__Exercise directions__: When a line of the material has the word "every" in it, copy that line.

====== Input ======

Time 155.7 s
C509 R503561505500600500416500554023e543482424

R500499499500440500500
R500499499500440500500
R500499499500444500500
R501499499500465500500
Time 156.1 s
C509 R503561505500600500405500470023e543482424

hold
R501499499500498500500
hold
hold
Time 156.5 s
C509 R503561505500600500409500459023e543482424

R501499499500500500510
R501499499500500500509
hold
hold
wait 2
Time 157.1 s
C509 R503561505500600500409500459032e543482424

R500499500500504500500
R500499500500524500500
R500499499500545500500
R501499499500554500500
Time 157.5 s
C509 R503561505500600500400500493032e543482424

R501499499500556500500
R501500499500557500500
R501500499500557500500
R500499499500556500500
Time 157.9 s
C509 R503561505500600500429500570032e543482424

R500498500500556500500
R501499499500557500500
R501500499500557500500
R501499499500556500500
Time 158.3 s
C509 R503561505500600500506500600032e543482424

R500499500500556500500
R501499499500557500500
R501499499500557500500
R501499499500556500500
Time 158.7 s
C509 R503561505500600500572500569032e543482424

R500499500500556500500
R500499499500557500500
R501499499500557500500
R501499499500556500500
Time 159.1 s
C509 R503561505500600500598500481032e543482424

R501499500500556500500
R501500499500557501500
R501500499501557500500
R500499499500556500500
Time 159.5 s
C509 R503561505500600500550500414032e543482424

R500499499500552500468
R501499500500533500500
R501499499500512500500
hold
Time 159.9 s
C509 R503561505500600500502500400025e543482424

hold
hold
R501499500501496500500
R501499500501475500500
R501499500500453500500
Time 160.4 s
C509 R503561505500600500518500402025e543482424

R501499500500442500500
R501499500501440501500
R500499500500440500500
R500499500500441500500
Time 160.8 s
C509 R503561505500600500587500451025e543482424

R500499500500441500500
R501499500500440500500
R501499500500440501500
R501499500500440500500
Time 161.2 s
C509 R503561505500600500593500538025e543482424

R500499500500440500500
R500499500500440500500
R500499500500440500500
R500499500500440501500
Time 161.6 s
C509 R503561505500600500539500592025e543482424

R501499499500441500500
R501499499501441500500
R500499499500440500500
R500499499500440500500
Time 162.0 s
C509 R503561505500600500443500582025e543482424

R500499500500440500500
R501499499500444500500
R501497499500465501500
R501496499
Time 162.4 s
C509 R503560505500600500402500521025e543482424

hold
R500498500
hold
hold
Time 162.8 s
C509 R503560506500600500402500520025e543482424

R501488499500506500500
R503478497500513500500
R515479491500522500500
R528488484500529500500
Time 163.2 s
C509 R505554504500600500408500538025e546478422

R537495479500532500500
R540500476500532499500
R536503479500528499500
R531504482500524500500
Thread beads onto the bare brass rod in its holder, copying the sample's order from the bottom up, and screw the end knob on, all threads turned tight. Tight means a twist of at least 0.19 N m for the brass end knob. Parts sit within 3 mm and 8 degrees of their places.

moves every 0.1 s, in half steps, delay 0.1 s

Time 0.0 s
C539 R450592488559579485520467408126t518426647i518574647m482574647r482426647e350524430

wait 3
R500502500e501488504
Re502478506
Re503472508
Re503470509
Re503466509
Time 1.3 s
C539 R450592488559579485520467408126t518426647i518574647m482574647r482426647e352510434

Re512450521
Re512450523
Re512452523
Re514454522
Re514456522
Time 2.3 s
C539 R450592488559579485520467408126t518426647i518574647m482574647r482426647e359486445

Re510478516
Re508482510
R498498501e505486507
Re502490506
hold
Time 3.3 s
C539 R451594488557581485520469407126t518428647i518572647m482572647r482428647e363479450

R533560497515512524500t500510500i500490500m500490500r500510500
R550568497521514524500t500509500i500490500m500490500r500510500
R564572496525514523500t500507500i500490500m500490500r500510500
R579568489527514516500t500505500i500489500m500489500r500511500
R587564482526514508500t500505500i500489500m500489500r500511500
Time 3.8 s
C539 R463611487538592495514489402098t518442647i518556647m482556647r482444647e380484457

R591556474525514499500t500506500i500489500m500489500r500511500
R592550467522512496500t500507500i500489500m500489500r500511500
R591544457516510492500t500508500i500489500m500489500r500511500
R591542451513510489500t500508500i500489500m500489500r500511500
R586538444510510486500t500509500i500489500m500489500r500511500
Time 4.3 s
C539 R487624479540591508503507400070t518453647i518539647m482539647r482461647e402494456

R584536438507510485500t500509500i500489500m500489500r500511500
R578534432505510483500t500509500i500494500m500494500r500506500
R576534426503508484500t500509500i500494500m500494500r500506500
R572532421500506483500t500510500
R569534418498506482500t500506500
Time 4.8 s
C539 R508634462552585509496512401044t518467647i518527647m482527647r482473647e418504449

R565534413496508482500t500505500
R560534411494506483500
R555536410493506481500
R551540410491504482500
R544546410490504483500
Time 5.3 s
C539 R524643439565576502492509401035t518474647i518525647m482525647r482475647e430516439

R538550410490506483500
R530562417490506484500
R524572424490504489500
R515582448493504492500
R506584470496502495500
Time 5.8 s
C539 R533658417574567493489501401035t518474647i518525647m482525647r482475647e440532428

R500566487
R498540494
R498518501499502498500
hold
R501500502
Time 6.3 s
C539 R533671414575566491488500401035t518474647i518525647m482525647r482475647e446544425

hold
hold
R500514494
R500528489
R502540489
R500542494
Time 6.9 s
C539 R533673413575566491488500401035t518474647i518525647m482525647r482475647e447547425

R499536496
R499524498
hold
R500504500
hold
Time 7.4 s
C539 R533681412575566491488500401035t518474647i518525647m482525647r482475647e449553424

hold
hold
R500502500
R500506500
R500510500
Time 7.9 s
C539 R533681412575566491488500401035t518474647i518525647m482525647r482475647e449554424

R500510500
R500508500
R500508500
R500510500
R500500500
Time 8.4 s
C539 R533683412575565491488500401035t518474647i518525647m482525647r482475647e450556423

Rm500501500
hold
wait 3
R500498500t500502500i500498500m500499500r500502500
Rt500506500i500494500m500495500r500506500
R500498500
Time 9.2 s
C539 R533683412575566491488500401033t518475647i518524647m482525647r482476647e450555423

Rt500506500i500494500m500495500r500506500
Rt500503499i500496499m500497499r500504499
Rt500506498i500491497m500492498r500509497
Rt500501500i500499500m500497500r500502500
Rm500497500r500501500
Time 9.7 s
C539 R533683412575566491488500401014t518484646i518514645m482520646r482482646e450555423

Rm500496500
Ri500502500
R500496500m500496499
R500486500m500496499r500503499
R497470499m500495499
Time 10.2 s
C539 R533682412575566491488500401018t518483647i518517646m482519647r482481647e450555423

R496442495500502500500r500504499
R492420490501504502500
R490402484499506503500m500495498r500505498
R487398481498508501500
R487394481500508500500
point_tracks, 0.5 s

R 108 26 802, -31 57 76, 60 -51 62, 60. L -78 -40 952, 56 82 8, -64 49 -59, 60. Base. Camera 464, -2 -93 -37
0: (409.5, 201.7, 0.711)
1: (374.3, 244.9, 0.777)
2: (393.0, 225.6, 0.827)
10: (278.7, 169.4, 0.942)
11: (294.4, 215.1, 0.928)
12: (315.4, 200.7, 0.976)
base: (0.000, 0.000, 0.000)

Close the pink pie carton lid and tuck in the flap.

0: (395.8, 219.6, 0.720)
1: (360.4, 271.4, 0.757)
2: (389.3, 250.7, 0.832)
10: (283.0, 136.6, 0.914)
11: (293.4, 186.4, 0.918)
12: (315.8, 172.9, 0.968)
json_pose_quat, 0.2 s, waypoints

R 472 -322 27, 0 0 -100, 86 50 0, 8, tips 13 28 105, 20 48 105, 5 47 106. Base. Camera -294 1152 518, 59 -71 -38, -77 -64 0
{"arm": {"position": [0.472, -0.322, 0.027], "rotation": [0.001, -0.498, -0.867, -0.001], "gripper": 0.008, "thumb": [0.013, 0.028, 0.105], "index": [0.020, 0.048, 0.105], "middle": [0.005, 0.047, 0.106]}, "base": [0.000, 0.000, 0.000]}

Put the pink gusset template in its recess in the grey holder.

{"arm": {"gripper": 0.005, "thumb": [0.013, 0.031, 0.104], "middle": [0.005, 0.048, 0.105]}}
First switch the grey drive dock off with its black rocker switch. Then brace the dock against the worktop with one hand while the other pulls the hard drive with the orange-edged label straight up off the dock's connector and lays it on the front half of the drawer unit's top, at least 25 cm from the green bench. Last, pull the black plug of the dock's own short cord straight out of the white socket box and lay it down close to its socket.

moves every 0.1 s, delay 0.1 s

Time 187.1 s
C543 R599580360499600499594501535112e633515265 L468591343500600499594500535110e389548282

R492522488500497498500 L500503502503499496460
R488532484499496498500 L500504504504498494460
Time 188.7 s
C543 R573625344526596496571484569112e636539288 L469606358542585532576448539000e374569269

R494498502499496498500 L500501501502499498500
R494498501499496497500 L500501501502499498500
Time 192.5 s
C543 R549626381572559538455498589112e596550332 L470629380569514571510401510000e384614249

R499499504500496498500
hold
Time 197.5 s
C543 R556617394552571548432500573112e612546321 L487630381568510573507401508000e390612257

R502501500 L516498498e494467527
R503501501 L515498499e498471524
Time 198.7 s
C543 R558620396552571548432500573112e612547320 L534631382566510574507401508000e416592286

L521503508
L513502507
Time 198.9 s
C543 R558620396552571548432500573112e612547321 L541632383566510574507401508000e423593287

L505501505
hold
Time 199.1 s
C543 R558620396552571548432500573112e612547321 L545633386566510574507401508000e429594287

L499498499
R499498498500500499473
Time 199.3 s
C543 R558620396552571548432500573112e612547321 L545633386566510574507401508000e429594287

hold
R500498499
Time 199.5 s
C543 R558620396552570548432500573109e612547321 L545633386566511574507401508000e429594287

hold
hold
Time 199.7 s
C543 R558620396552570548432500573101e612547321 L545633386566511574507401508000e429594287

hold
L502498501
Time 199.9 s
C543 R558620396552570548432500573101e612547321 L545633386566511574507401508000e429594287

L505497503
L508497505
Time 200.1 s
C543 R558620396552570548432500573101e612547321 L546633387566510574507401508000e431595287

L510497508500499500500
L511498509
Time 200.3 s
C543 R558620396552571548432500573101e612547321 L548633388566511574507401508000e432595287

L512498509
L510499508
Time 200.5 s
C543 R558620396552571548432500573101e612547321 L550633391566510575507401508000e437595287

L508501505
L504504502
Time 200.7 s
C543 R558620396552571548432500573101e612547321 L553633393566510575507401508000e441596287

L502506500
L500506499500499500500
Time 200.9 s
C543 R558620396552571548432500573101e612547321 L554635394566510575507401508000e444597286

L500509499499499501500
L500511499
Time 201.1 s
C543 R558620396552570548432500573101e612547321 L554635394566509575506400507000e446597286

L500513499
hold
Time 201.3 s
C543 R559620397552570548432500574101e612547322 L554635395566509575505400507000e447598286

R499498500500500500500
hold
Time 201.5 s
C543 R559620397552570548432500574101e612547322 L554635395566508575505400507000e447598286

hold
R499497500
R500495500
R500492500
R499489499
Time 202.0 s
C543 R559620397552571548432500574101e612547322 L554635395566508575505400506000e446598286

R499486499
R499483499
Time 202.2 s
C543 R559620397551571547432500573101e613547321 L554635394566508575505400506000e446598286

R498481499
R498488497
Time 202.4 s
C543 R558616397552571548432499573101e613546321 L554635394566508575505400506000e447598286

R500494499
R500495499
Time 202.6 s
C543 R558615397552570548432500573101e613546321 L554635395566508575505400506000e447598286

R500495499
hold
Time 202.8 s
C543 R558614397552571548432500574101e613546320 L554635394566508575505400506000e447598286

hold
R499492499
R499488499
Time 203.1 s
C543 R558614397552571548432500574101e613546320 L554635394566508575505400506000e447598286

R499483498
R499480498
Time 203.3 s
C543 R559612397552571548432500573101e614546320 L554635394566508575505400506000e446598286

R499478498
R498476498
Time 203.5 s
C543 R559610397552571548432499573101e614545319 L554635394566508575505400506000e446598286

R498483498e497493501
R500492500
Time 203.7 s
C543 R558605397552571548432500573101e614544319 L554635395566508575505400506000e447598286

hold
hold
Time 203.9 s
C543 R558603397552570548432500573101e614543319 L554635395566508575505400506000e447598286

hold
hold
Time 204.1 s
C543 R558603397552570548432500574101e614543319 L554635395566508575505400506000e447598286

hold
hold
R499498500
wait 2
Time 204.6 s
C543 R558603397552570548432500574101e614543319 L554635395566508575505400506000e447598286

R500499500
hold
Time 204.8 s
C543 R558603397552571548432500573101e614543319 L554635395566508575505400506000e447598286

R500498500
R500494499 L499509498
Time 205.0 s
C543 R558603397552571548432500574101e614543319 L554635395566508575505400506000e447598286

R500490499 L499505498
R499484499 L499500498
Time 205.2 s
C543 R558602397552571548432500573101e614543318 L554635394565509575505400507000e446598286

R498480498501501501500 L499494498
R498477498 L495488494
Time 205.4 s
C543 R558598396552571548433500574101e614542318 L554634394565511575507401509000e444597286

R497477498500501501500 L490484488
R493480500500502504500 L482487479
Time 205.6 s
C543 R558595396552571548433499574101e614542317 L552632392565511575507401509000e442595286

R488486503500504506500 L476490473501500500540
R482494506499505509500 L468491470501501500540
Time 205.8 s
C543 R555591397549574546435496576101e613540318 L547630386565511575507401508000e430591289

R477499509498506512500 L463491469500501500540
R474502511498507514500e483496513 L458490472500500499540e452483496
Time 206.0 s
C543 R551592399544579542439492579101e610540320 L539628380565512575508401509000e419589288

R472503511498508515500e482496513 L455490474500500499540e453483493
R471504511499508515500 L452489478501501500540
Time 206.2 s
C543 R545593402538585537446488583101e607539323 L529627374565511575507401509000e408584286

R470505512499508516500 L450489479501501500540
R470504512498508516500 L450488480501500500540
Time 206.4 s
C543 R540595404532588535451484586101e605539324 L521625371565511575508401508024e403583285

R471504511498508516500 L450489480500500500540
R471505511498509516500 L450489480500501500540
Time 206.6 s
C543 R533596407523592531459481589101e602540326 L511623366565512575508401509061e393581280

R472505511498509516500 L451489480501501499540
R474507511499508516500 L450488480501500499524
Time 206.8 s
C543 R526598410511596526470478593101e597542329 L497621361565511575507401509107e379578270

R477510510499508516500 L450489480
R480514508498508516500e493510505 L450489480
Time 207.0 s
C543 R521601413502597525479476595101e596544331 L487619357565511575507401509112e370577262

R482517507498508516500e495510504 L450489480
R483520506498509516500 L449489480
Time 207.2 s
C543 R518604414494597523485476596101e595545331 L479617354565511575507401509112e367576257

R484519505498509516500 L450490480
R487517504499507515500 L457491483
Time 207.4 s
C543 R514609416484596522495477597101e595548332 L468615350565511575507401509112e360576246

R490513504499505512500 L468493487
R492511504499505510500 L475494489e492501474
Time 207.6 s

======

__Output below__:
moves every 0.1 s, in half steps, delay 0.1 s
moves every 0.1 s, delay 0.1 s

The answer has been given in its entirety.